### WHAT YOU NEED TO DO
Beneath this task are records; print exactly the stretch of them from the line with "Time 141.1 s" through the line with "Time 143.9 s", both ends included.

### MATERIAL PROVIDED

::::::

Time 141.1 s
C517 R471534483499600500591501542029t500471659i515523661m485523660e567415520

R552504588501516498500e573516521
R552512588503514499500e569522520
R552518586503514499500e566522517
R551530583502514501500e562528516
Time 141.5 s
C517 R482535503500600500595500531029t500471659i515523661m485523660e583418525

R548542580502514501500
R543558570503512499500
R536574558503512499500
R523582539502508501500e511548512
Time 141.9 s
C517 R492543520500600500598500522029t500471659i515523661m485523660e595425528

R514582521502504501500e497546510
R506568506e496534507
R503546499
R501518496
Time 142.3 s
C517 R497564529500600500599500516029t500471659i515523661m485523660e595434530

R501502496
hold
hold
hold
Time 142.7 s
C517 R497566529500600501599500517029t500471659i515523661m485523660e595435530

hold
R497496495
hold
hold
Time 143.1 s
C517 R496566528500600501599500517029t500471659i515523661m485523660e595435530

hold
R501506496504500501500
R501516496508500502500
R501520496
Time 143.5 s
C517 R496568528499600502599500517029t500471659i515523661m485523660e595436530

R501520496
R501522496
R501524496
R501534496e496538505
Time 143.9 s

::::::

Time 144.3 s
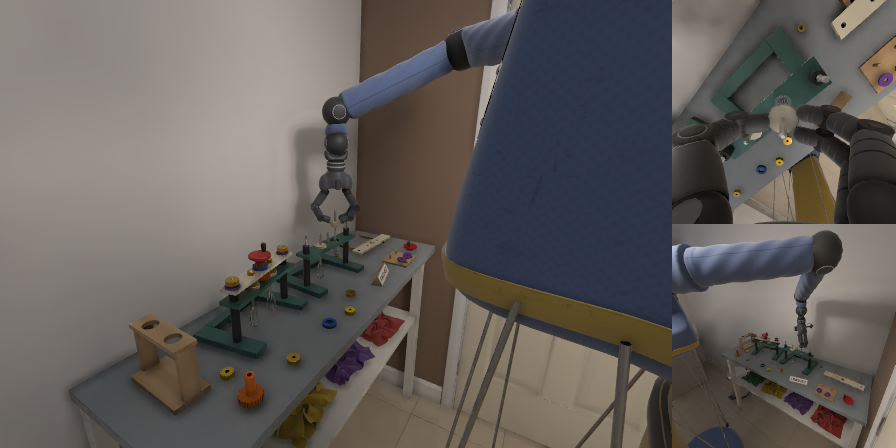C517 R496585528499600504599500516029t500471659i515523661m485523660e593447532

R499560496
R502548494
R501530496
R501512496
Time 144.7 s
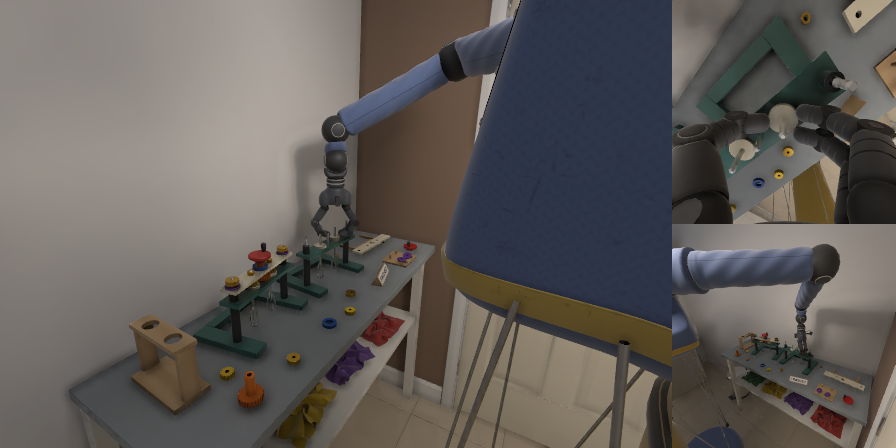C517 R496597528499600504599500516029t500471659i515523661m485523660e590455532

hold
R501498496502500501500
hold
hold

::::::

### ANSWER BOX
Time 141.1 s
C517 R471534483499600500591501542029t500471659i515523661m485523660e567415520

R552504588501516498500e573516521
R552512588503514499500e569522520
R552518586503514499500e566522517
R551530583502514501500e562528516
Time 141.5 s
C517 R482535503500600500595500531029t500471659i515523661m485523660e583418525

R548542580502514501500
R543558570503512499500
R536574558503512499500
R523582539502508501500e511548512
Time 141.9 s
C517 R492543520500600500598500522029t500471659i515523661m485523660e595425528

R514582521502504501500e497546510
R506568506e496534507
R503546499
R501518496
Time 142.3 s
C517 R497564529500600500599500516029t500471659i515523661m485523660e595434530

R501502496
hold
hold
hold
Time 142.7 s
C517 R497566529500600501599500517029t500471659i515523661m485523660e595435530

hold
R497496495
hold
hold
Time 143.1 s
C517 R496566528500600501599500517029t500471659i515523661m485523660e595435530

hold
R501506496504500501500
R501516496508500502500
R501520496
Time 143.5 s
C517 R496568528499600502599500517029t500471659i515523661m485523660e595436530

R501520496
R501522496
R501524496
R501534496e496538505
Time 143.9 s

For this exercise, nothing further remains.